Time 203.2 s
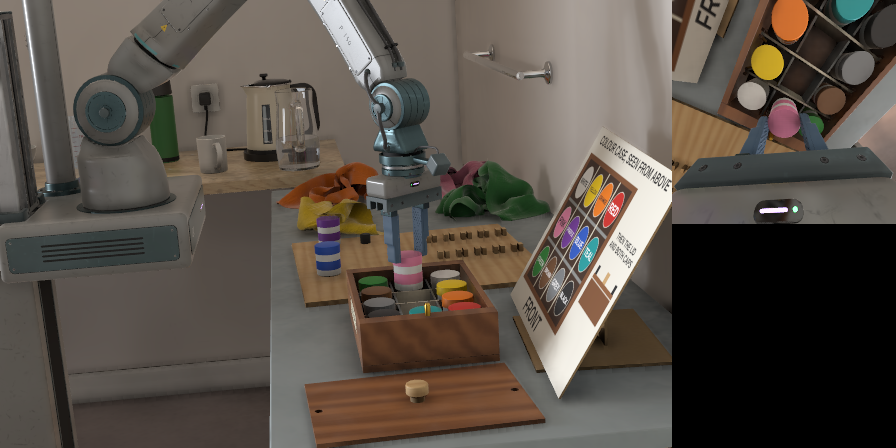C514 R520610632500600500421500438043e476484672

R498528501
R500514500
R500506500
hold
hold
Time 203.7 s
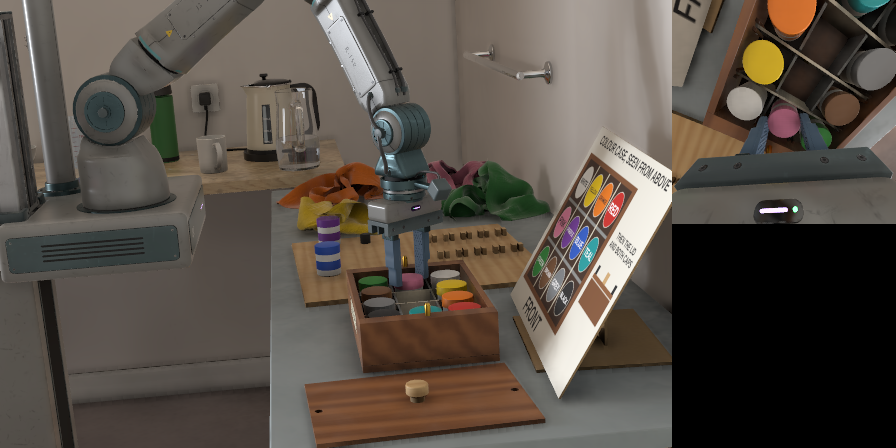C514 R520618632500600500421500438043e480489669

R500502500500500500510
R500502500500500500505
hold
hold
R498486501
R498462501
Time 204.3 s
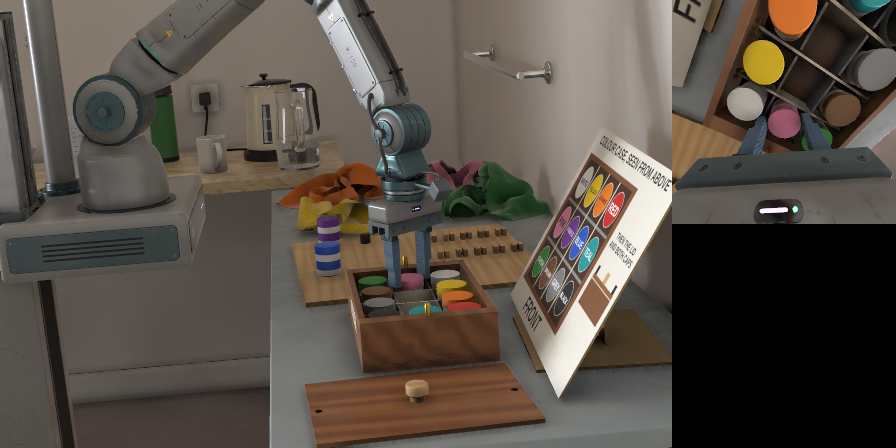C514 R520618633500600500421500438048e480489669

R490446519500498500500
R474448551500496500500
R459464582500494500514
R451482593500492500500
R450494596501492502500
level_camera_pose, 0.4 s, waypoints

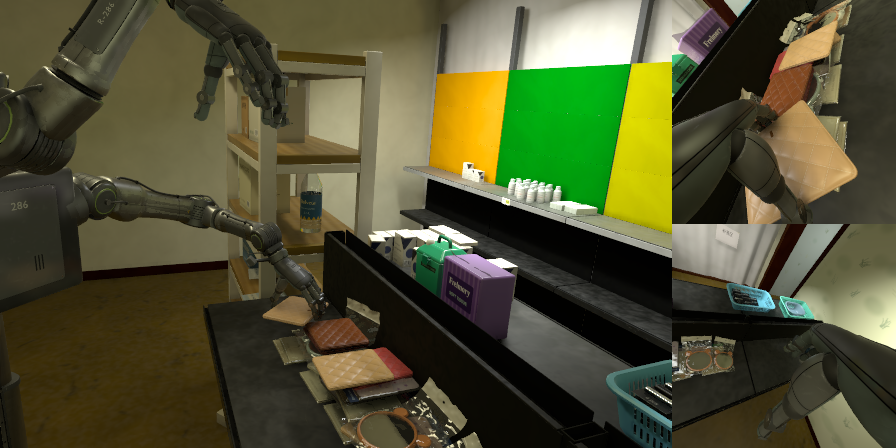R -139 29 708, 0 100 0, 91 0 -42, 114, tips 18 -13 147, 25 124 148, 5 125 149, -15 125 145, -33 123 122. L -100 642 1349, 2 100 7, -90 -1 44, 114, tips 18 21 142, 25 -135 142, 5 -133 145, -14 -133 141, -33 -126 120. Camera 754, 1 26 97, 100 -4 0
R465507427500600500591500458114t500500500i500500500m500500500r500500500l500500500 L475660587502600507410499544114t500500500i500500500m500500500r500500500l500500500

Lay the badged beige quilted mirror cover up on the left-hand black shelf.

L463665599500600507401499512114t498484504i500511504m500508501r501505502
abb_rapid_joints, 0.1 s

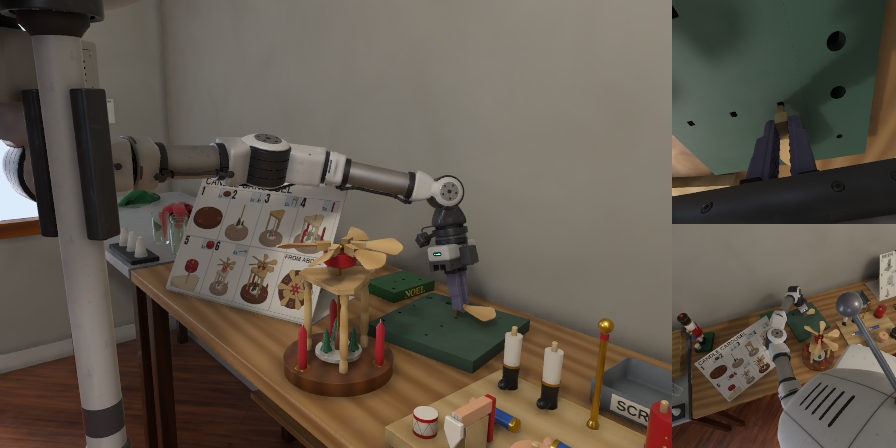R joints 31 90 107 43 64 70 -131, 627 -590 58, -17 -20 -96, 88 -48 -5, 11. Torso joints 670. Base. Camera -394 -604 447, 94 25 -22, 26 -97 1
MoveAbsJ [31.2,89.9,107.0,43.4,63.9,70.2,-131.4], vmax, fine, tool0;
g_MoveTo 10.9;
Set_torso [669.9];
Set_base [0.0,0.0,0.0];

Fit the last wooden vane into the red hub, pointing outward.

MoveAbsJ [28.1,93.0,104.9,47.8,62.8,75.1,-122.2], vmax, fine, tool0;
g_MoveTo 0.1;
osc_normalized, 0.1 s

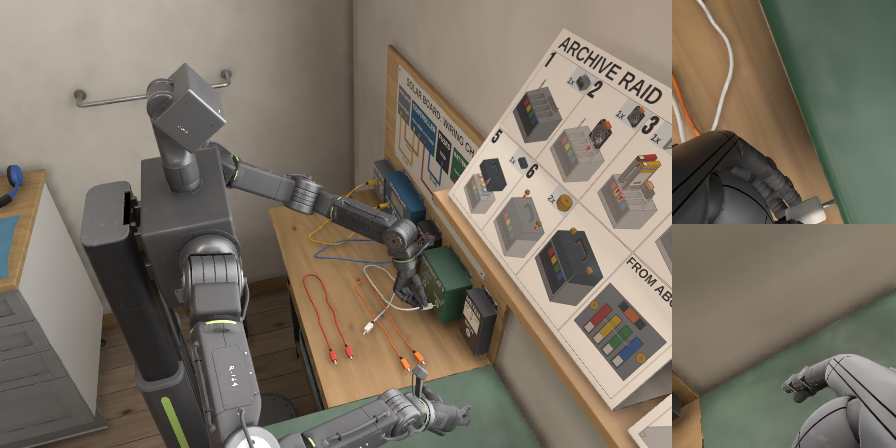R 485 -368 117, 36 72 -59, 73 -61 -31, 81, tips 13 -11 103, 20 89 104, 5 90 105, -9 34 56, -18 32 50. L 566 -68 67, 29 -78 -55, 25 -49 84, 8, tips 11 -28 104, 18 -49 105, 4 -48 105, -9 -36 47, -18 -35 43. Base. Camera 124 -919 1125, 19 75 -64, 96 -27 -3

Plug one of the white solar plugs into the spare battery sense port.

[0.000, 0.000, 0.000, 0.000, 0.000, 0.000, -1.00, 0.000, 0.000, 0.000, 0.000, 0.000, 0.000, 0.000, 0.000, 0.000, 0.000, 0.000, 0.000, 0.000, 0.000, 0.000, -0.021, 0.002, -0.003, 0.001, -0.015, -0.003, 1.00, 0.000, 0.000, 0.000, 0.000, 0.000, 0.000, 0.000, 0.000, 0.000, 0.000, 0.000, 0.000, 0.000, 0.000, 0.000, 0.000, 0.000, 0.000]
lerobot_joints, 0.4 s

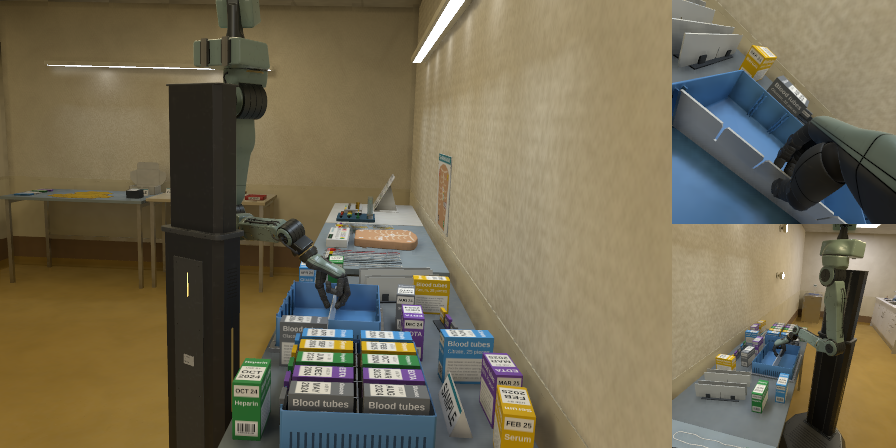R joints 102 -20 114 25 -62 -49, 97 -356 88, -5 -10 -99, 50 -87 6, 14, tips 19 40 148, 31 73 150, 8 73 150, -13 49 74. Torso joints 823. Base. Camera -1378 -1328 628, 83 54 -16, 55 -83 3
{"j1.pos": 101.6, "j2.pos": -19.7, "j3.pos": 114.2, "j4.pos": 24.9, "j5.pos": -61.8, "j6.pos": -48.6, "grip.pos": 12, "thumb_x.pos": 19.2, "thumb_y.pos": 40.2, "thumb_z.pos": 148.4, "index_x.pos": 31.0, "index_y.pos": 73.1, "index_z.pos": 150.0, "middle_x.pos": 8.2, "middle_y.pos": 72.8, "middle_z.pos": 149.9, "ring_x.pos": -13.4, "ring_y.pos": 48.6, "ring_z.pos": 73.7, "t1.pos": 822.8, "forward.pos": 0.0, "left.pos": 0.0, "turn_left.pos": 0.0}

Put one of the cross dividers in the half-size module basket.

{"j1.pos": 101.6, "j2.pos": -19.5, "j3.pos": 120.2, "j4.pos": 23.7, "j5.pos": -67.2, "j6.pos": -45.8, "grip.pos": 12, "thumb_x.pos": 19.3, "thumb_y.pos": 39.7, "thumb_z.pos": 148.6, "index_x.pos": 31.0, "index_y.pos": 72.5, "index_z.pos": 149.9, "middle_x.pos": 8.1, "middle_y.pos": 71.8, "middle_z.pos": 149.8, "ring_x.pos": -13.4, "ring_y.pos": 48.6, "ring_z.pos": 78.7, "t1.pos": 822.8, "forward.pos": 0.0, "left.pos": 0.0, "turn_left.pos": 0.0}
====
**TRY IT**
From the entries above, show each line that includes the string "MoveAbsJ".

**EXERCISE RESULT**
MoveAbsJ [31.2,89.9,107.0,43.4,63.9,70.2,-131.4], vmax, fine, tool0;
MoveAbsJ [28.1,93.0,104.9,47.8,62.8,75.1,-122.2], vmax, fine, tool0;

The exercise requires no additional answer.